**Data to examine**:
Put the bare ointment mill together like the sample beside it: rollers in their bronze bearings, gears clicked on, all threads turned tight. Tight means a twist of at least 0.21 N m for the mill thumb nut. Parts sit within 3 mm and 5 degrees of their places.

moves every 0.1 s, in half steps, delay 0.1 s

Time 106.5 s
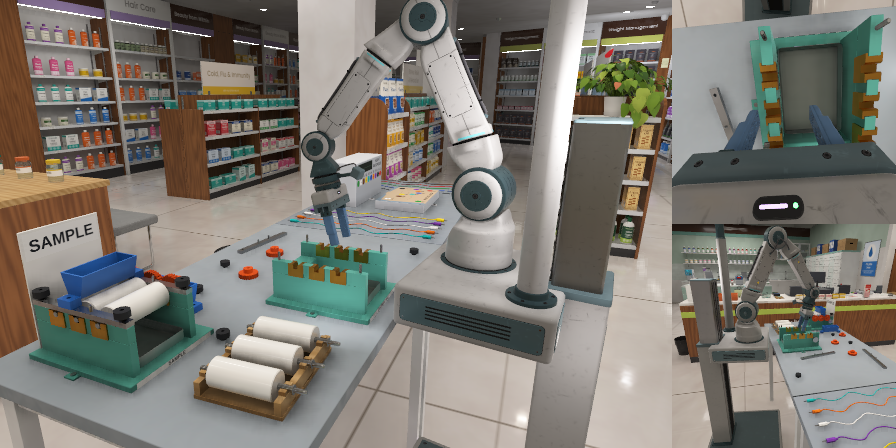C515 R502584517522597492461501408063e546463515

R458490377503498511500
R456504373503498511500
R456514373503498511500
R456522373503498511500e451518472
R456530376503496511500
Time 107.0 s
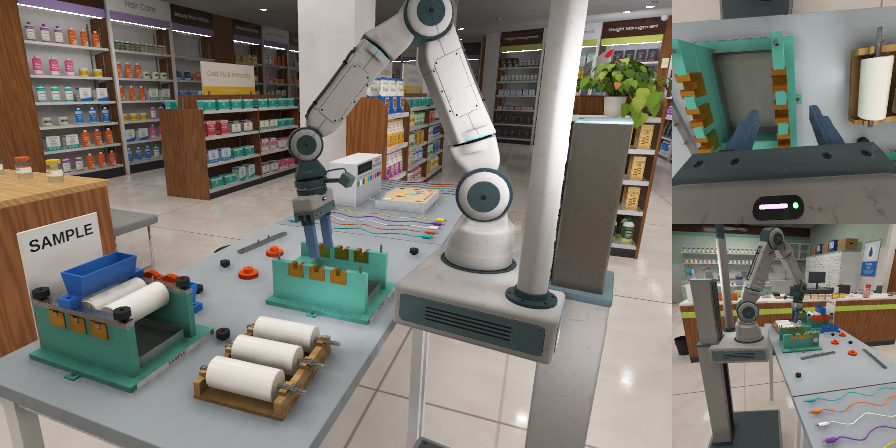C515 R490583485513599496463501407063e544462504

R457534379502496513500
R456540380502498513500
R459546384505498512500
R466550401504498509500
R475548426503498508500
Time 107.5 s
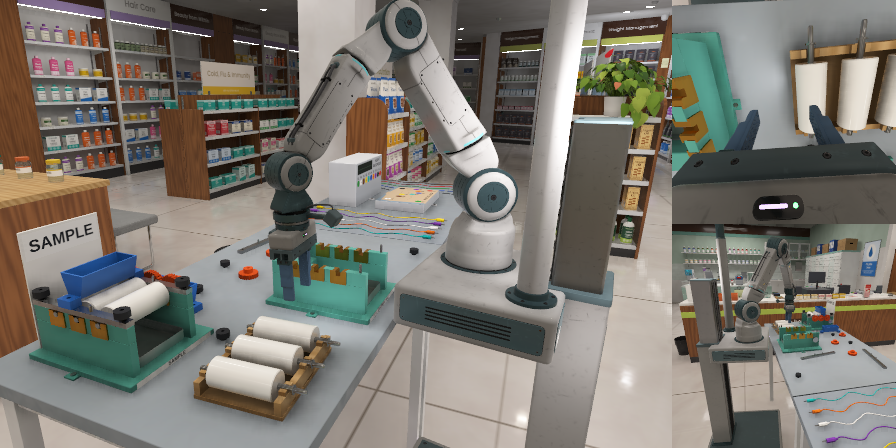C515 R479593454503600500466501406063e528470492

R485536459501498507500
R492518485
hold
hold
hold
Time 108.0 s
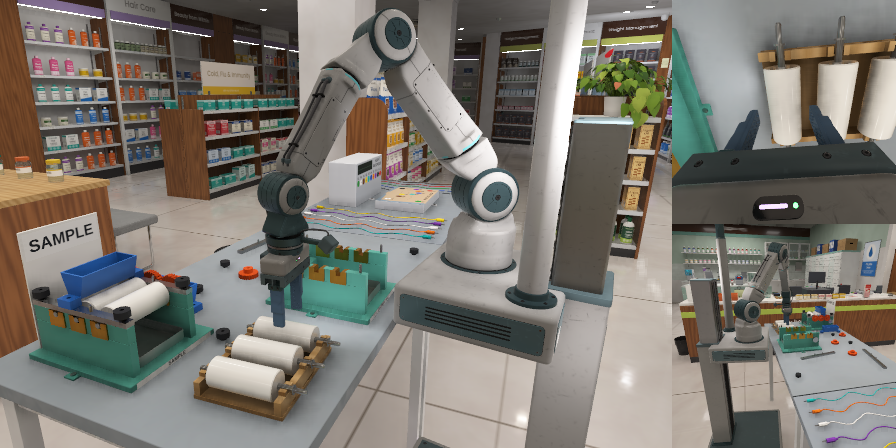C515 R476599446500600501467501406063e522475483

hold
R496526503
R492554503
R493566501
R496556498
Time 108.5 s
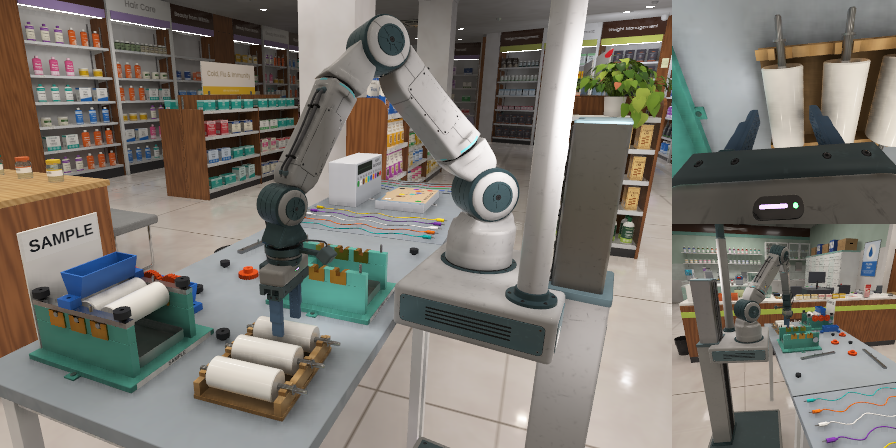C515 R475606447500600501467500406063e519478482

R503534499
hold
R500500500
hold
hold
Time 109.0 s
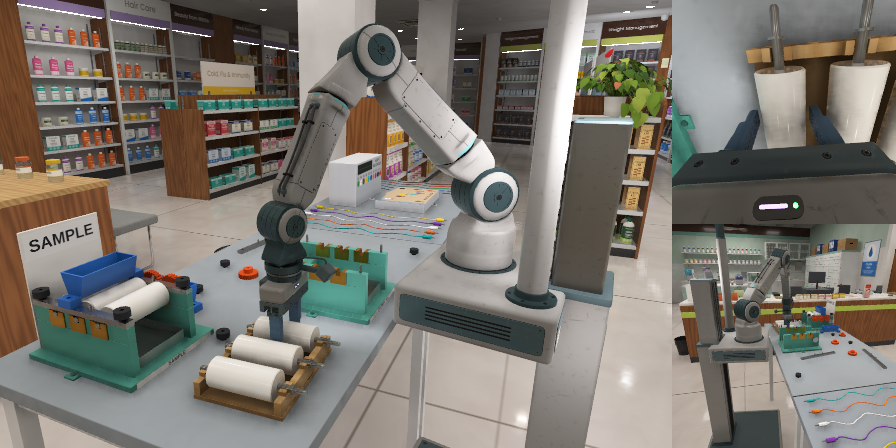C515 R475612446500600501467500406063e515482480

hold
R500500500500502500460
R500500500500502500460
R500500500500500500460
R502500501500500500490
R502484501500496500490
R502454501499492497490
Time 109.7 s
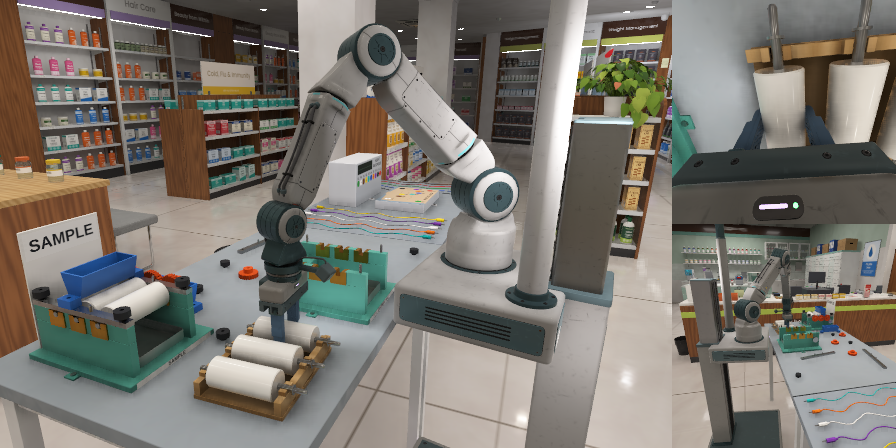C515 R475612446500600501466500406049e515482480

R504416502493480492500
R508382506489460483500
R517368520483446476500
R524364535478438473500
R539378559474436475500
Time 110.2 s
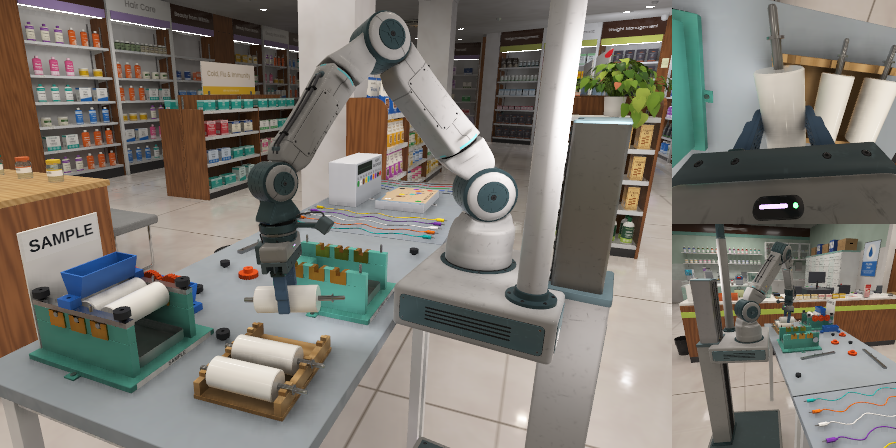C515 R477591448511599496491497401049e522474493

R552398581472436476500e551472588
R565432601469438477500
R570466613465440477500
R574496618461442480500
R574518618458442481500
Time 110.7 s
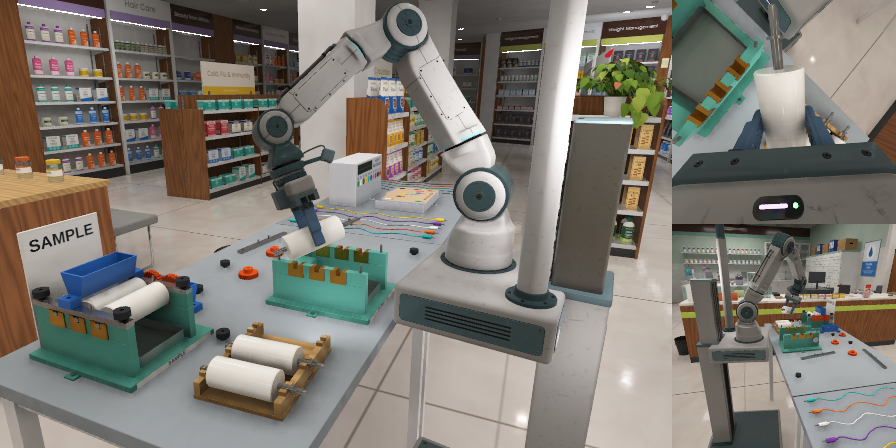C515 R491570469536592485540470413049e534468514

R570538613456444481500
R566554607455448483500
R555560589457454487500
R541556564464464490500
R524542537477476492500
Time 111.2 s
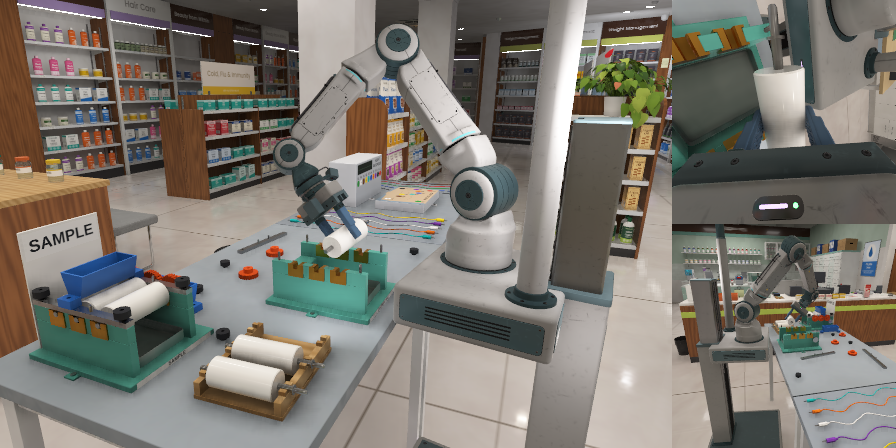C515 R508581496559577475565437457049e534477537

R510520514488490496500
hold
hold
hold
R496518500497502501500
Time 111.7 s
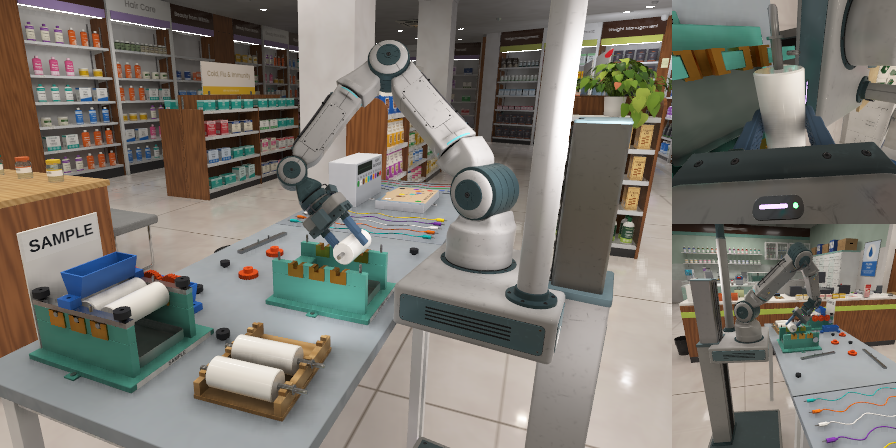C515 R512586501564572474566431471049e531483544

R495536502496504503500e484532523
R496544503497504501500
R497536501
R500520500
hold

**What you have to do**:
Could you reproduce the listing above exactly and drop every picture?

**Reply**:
Put the bare ointment mill together like the sample beside it: rollers in their bronze bearings, gears clicked on, all threads turned tight. Tight means a twist of at least 0.21 N m for the mill thumb nut. Parts sit within 3 mm and 5 degrees of their places.

moves every 0.1 s, in half steps, delay 0.1 s

Time 106.5 s
C515 R502584517522597492461501408063e546463515

R458490377503498511500
R456504373503498511500
R456514373503498511500
R456522373503498511500e451518472
R456530376503496511500
Time 107.0 s
C515 R490583485513599496463501407063e544462504

R457534379502496513500
R456540380502498513500
R459546384505498512500
R466550401504498509500
R475548426503498508500
Time 107.5 s
C515 R479593454503600500466501406063e528470492

R485536459501498507500
R492518485
hold
hold
hold
Time 108.0 s
C515 R476599446500600501467501406063e522475483

hold
R496526503
R492554503
R493566501
R496556498
Time 108.5 s
C515 R475606447500600501467500406063e519478482

R503534499
hold
R500500500
hold
hold
Time 109.0 s
C515 R475612446500600501467500406063e515482480

hold
R500500500500502500460
R500500500500502500460
R500500500500500500460
R502500501500500500490
R502484501500496500490
R502454501499492497490
Time 109.7 s
C515 R475612446500600501466500406049e515482480

R504416502493480492500
R508382506489460483500
R517368520483446476500
R524364535478438473500
R539378559474436475500
Time 110.2 s
C515 R477591448511599496491497401049e522474493

R552398581472436476500e551472588
R565432601469438477500
R570466613465440477500
R574496618461442480500
R574518618458442481500
Time 110.7 s
C515 R491570469536592485540470413049e534468514

R570538613456444481500
R566554607455448483500
R555560589457454487500
R541556564464464490500
R524542537477476492500
Time 111.2 s
C515 R508581496559577475565437457049e534477537

R510520514488490496500
hold
hold
hold
R496518500497502501500
Time 111.7 s
C515 R512586501564572474566431471049e531483544

R495536502496504503500e484532523
R496544503497504501500
R497536501
R500520500
hold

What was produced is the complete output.